Sanders as president would not succeed in implementing these reforms absent a large mass movement. Every significant reform in the capitalist system was won through the hard-fought struggle of the people. It was not a gift from Franklin D. Roosevelt that gave us unemployment insurance, social security or the right to unionize in the 1930s. It was mass strikes, general strikes, sitdown strikes and factory seizures and the building of mass organizations of the unemployed. Likewise it was a radical mass movement in the 1950s and 1960s that led to the passage of the Civil Rights Act and the Voting Rights Act in the mid-1960s, which ended the legal status of apartheid in the United States for Black Americans; and also led to the adoption of Medicare that provided access to health care to the elderly. The ending of the Vietnam War, winning the right to abortion, the passage of marriage equality and the adoption of anti-discrimination measures protecting LGBTQ people — all were the consequences of determined movements by masses of people.
The PSL, like the Green Party and other independent campaigns, will not be allowed to participate in the presidential debates — no matter how many states we get on the ballot. The electoral system is rigged to ensure that only the two ruling-class parties are given a competitive chance to win. The two parties also make ballot access extremely complicated, expensive and subject to expanding obstacles for third-party candidates unless they are a toy of one billionaire or another.
What to do now
Although we are not Democrats, we encourage those voting in the upcoming Democratic Party primaries to vote for Bernie Sanders.
Members of the PSL will be going out to Sanders campaign events to connect with the most radical and committed layers of people drawn to his program and to build relationships that will last far beyond the current election cycle. This is consistent with our Party’s orientation to the 2016 election.

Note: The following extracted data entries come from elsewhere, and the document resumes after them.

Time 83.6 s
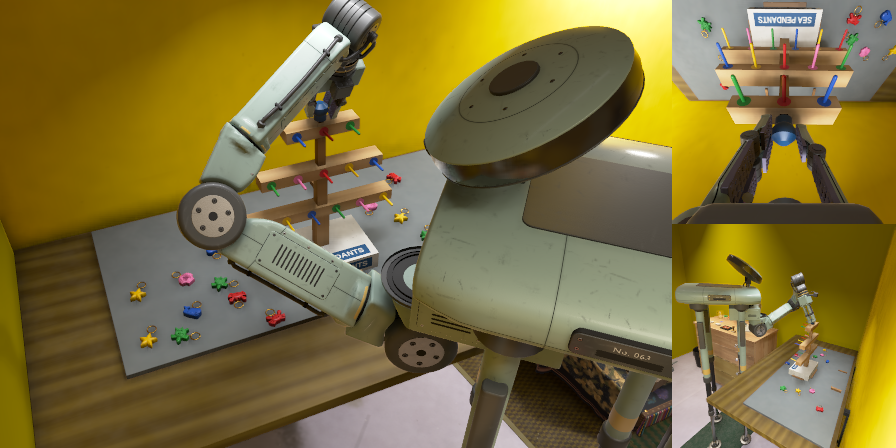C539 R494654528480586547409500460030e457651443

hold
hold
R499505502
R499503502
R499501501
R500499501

If Bernie Sanders fails to get the nomination, he says that he will campaign for whoever is the candidate in the general election. The PSL will not follow that advice. We will urge people to vote for the La Riva/Peltier ticket instead wherever they have achieved ballot status either as PSL candidates representing the Peace and Freedom Party in California or on other progressive third parties’ ballot lines in other states.
If Bernie Sanders wins the Democratic nomination, in spite of the Democratic Party establishment’s war against him, the PSL will not run candidates in battleground swing states. If Bernie Sanders were to win the Democratic Party nomination and then shift his campaign stance and orientation to the right to appease sections of the ruling class and the Democratic Party leadership elites, we will retain our independent capacity to evaluate, criticize or condemn such moves. Appeasing reactionaries in the ruling class only facilitates the growth of right-wing and ultra-right politics.
In the event of a Sanders versus Trump general election, the La Riva/Peltier campaign running outside of swing states will still make an important contribution to the radicalization of popular consciousness. In a period of intensifying class struggle, independent organization and clarity on the meaning of socialism — and how to achieve it — becomes more necessary than ever.
Tactics can never be absolute, designed for all situations or last forever. On the contrary, revolutionaries must combine a rock-hard adherence to core principles with tactical suppleness to advance the movement for socialism under varying conditions and on shifting terrain. For now, the Sanders campaign represents a dynamic insurgency promoting radical social changes in the face of increasingly stiff headwinds from a criminal ruling class that fears the loosening of its absolute grip over U.S. politics and the economy. We support the insurgency against the reactionaries.